The US Securities and Exchange Commission (SEC) has voted to ease some of the tenets of the Form PF reporting requirements, a mandate in Dodd-Frank that gives the Financial Stability Oversight Council insight into the activities of advisers to hedge funds and other private funds.
Significantly, the regulator raised the threshold for large private advisers subject to heightened reporting requirements to those with assets under management of $1.5 billion or more. Previously the threshold was $1 billion. Large private advisers must file information regarding leverage, credit providers, investor concentration and fund performance on an annual basis, plus quarterly reports including funds risk profiles, according to J.H. Cohn LLP, an accounting and consulting firm.
The SEC also lengthened the time frame large private advisers have to file from 15 days to 60 days from the end of the quarter or fiscal year.
Advisers with less than $150 million in regulatory assets under management do not need to file. Those with more than $150 million but less than the $1.5 billion threshold will be given 120 days to file rather than the initially proposed 90 days.
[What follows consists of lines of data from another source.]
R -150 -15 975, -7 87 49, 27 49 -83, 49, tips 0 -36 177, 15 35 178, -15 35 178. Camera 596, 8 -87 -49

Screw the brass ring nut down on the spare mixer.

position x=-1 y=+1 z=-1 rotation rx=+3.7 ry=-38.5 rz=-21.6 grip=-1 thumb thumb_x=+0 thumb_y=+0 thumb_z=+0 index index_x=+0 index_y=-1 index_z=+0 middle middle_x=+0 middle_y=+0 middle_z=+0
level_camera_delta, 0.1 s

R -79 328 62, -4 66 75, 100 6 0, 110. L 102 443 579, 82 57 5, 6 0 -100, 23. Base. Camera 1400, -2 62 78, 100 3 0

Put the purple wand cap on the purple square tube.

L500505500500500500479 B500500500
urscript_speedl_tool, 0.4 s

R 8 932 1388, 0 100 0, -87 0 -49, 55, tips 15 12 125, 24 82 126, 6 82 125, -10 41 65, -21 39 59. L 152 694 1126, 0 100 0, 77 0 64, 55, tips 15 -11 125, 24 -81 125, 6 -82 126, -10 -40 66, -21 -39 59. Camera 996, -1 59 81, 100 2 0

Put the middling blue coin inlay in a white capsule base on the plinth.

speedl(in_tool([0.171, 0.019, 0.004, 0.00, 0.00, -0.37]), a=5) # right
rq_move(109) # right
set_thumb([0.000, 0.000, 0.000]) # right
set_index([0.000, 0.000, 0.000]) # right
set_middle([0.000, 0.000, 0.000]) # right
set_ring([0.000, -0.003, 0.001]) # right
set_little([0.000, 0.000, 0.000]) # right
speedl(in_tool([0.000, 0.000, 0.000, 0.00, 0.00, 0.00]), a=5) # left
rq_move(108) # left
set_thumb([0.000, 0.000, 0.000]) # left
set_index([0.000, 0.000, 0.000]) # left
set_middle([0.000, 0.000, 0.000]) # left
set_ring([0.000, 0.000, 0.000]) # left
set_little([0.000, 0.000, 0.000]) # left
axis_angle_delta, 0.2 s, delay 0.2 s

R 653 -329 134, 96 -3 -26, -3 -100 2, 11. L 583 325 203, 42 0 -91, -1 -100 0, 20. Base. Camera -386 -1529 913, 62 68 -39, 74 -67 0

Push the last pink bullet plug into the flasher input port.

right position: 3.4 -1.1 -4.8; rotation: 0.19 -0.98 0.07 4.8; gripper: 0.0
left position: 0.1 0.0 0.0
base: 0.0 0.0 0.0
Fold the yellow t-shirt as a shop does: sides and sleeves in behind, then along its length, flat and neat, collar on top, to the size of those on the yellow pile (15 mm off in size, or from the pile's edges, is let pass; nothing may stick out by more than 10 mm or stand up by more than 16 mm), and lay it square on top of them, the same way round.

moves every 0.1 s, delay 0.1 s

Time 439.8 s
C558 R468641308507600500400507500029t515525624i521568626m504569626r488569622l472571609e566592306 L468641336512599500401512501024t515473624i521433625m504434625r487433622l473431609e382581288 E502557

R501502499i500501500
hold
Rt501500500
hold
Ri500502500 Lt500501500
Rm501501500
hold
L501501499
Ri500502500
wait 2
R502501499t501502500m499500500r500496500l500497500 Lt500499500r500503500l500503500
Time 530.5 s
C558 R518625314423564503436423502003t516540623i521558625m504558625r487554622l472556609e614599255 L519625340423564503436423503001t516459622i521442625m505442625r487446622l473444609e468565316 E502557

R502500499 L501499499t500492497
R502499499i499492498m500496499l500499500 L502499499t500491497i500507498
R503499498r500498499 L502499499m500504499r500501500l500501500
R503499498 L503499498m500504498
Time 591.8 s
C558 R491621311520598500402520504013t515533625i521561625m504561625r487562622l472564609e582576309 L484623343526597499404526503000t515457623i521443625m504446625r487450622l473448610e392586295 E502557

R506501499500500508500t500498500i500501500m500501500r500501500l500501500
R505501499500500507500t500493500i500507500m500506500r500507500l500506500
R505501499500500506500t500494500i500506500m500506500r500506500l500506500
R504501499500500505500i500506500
These smaller advisers must annually report information about fund strategy, counterparty credit risk and use of trading and clearing mechanisms, according to J.H. Cohn.
The SEC also extended the first required filing date for most advisers to the first fiscal year or quarter, depending on the advisers AuM, ending on or after Dec. 15, 2012. The biggest advisers, those with $5 billion or more of assets under management attributable to hedge funds, must file with the earlier quarter- or fiscal year-end on or after June 15, 2012.
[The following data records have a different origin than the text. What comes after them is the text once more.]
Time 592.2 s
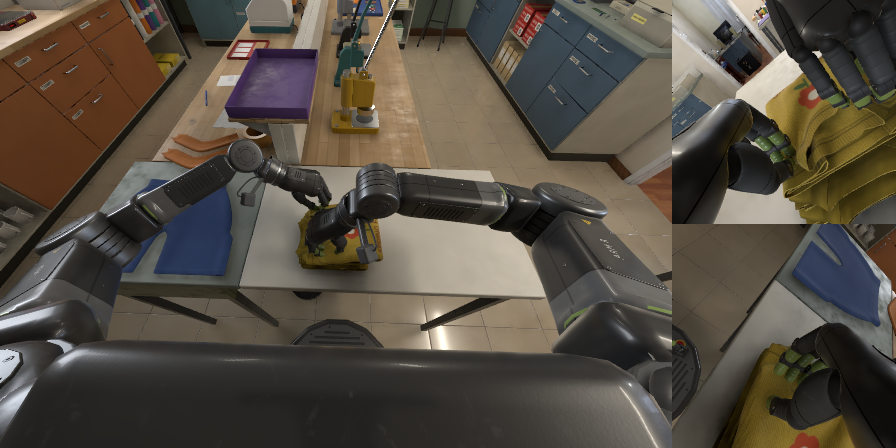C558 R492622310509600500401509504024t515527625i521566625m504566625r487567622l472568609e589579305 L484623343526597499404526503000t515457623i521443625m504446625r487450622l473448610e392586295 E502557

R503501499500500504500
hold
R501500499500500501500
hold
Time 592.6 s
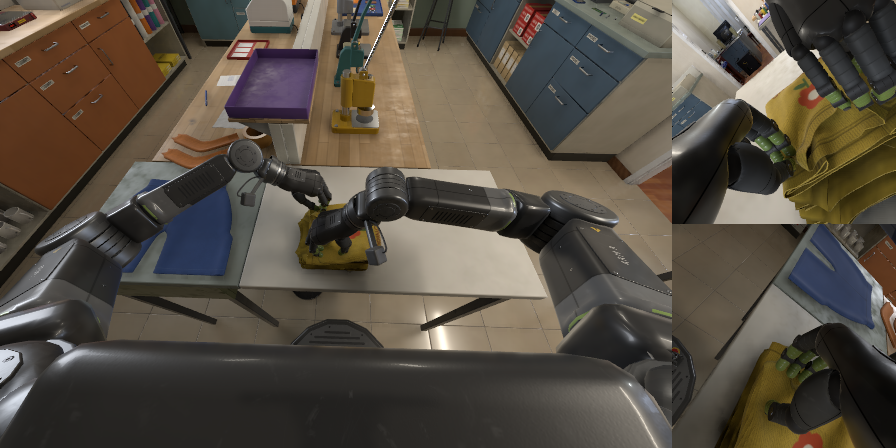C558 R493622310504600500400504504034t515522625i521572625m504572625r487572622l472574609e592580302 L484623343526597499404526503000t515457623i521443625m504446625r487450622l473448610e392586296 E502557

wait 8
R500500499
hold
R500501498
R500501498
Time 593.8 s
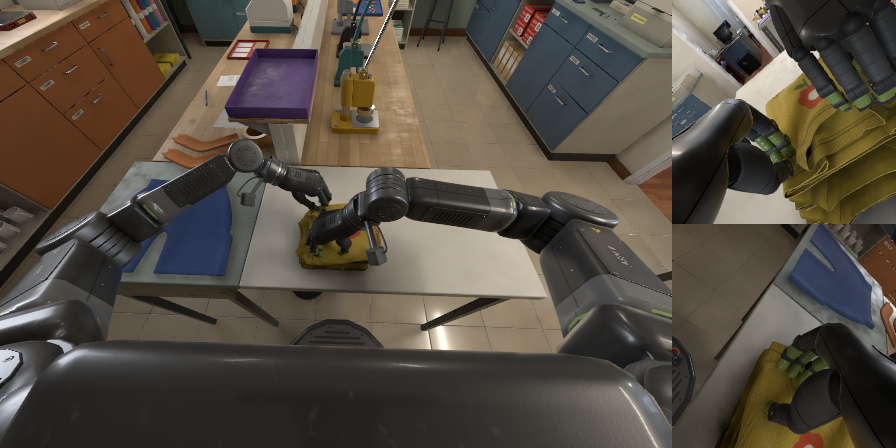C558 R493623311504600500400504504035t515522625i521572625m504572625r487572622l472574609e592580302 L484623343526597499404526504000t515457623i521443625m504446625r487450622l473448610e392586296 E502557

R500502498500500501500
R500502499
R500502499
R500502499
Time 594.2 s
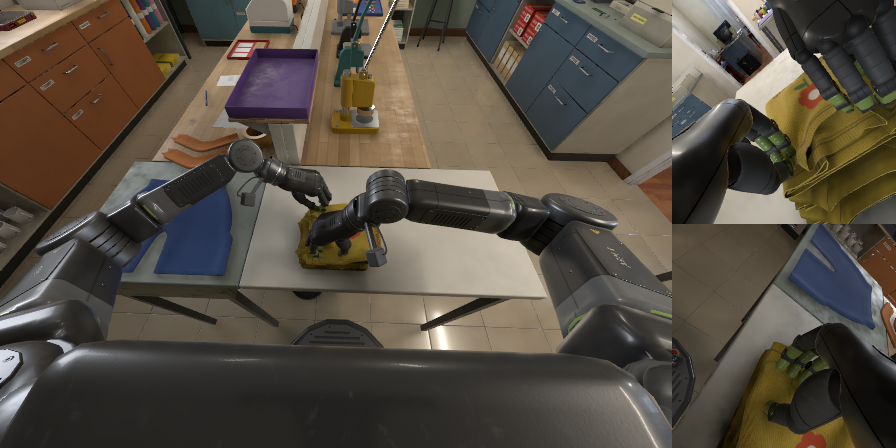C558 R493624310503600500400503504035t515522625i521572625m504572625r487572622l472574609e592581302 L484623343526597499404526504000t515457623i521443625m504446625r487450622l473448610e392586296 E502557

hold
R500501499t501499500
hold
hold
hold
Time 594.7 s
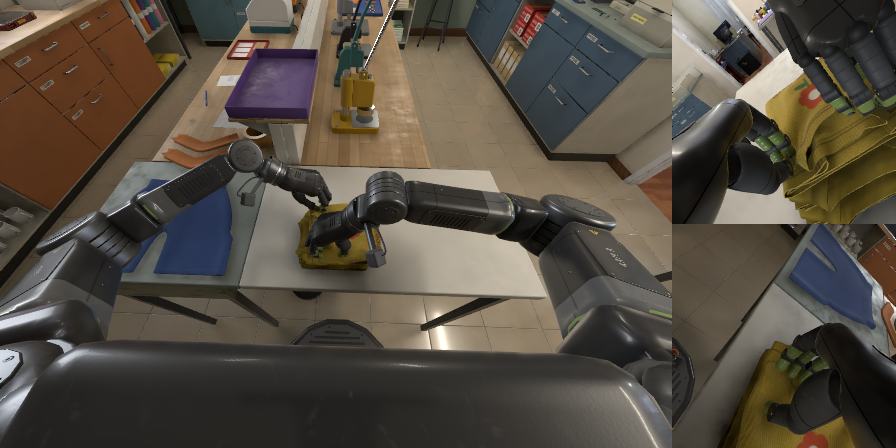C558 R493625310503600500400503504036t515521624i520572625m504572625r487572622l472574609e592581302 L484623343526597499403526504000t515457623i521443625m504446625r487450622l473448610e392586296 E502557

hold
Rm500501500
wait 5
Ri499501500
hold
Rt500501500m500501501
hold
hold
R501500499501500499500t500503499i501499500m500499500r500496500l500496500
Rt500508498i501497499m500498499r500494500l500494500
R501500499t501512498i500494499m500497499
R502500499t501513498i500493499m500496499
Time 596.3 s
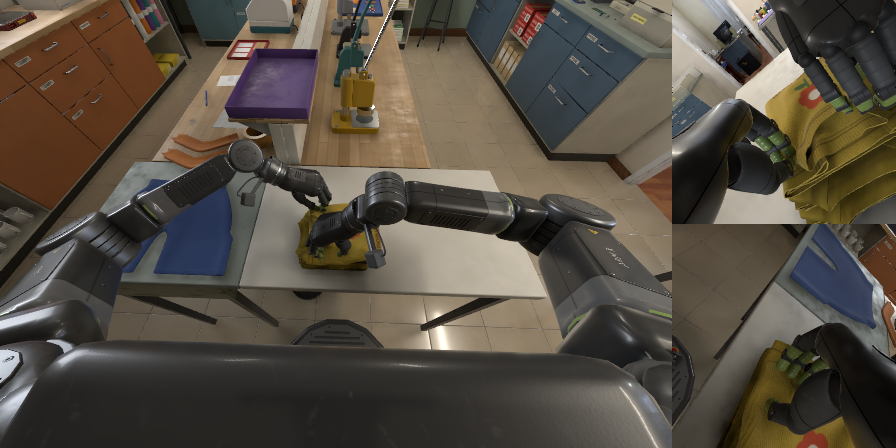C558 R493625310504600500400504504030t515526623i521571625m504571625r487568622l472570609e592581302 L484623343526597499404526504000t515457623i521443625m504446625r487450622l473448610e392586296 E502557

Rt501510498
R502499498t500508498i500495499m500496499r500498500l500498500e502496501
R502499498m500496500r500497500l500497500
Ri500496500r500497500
The final set of requirements for Form PF await a vote by the Commodity Futures Trading Commission (CFTC), the US futures and options regulator, next week.
The data collection form that we have adopted will address the dramatic lack of private fund information available to regulators today while easing the burden on private fund managers producing the data, says SEC Chairman Mary L. Schapiro.
Form PF places an increased regulatory burden on private funds, particularly hedge funds, that historically have operated with relatively little regulatory oversight. Fund administrators have responded by developing Form PF reporting services, such as the ones developed by GlobeOp and Viteos.